Merthyr Tydfil’s neighbouring constituency of Blaenau Gwent was next to elect an independent at the 2005 General Election. Peter Law successfully overturned a Labour majority of 19,000 after he was barred from seeking the Labour candidacy ­following the imposition of an all-women ­shortlist and the selection of the leadership-aligned Maggie Jones.

Some 20 Labour members were ­expelled after the election for ­supporting Law’s campaign – a purge for which the ­party later apologised, ­acknowledging it had overridden “the wishes of the people of Blaenau Gwent”. At the same election, George Galloway won Bethnal Green and Bow for his ­Respect Party.

“This is for Iraq,” proclaimed Galloway on election night as he claimed a victory for the anti-war movement over Tony Blair’s Labour Party.

Single-issue campaigners like ­Richard Taylor, who won Wyre ­Forest at the 2001 election as the ­Independent Kidderminster Hospital and Health Concern candidate, have broken through Britain’s electoral ­duopoly on occasion too.

All of the above examples beat Labour when the party was already in office.
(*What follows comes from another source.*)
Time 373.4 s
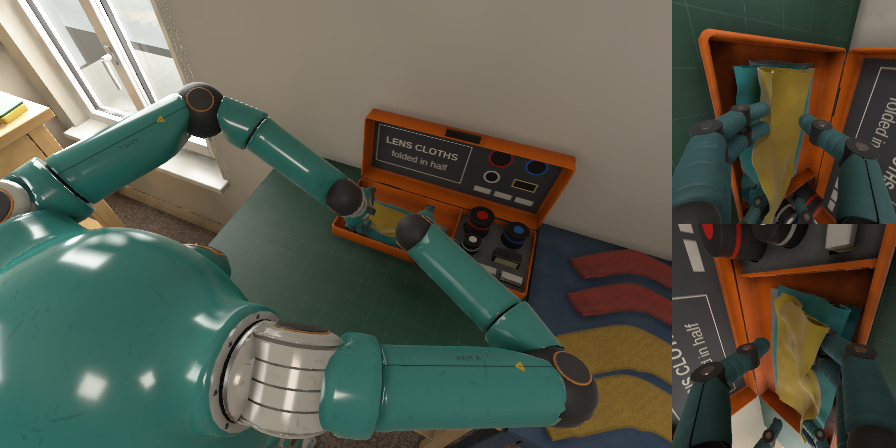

This emphasises quite how historic a Jeremy Corbyn victory, for example, could be in Islington North. It would be the first time in 79 years that a left-of-Labour candidate has beaten the party in an election when Labour was coming into government.

Regardless, with credibility noticeably absent from our politics, incoming MPs would do well to learn a thing or two from the principled stances of the likes of Denis Pritt and Stephen Owen Davies.